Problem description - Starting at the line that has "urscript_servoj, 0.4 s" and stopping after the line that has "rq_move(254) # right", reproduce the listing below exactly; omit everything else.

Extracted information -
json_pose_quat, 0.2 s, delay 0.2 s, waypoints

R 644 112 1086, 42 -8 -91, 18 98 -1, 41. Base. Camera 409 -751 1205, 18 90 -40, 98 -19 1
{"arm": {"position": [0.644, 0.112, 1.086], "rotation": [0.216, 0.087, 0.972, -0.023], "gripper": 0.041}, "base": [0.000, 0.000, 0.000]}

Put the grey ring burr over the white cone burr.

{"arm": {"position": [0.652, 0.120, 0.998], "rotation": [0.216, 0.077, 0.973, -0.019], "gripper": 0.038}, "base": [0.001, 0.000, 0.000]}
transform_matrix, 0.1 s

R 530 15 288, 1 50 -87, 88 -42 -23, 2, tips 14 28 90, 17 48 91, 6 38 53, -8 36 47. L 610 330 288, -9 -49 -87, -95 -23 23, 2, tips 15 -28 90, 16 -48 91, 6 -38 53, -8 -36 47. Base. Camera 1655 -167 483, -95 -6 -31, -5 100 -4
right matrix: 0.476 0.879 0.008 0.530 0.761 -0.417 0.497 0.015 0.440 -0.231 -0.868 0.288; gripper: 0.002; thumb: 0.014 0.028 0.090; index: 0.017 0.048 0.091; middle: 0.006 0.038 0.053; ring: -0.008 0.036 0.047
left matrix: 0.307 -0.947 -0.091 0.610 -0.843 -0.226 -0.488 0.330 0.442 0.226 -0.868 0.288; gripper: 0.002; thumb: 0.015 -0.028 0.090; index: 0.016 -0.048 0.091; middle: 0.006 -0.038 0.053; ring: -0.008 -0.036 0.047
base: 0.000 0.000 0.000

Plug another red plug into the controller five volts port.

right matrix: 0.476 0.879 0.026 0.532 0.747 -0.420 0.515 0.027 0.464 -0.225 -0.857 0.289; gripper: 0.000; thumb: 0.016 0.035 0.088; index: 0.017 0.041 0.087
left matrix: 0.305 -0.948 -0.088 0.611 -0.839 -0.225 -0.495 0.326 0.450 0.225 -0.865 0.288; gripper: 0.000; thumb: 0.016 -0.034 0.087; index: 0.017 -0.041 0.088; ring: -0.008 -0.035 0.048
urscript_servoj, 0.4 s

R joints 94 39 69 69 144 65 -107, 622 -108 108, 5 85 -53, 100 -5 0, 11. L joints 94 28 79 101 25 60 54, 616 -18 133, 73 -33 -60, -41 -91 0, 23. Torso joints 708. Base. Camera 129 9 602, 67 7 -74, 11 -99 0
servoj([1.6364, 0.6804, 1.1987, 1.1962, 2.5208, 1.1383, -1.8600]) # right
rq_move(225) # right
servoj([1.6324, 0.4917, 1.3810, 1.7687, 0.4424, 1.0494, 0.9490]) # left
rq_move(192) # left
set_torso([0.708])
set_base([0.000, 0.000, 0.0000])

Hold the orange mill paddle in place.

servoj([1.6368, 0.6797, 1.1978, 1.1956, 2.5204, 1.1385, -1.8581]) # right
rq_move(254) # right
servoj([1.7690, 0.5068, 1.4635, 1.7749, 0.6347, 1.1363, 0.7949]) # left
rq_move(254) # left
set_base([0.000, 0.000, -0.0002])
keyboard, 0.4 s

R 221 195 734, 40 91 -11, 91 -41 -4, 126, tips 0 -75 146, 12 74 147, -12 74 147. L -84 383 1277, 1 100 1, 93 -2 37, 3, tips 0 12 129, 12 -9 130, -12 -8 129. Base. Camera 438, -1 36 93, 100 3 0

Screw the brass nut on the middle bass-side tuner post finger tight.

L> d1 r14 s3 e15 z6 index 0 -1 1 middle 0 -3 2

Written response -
urscript_servoj, 0.4 s

R joints 94 39 69 69 144 65 -107, 622 -108 108, 5 85 -53, 100 -5 0, 11. L joints 94 28 79 101 25 60 54, 616 -18 133, 73 -33 -60, -41 -91 0, 23. Torso joints 708. Base. Camera 129 9 602, 67 7 -74, 11 -99 0
servoj([1.6364, 0.6804, 1.1987, 1.1962, 2.5208, 1.1383, -1.8600]) # right
rq_move(225) # right
servoj([1.6324, 0.4917, 1.3810, 1.7687, 0.4424, 1.0494, 0.9490]) # left
rq_move(192) # left
set_torso([0.708])
set_base([0.000, 0.000, 0.0000])

Hold the orange mill paddle in place.

servoj([1.6368, 0.6797, 1.1978, 1.1956, 2.5204, 1.1385, -1.8581]) # right
rq_move(254) # right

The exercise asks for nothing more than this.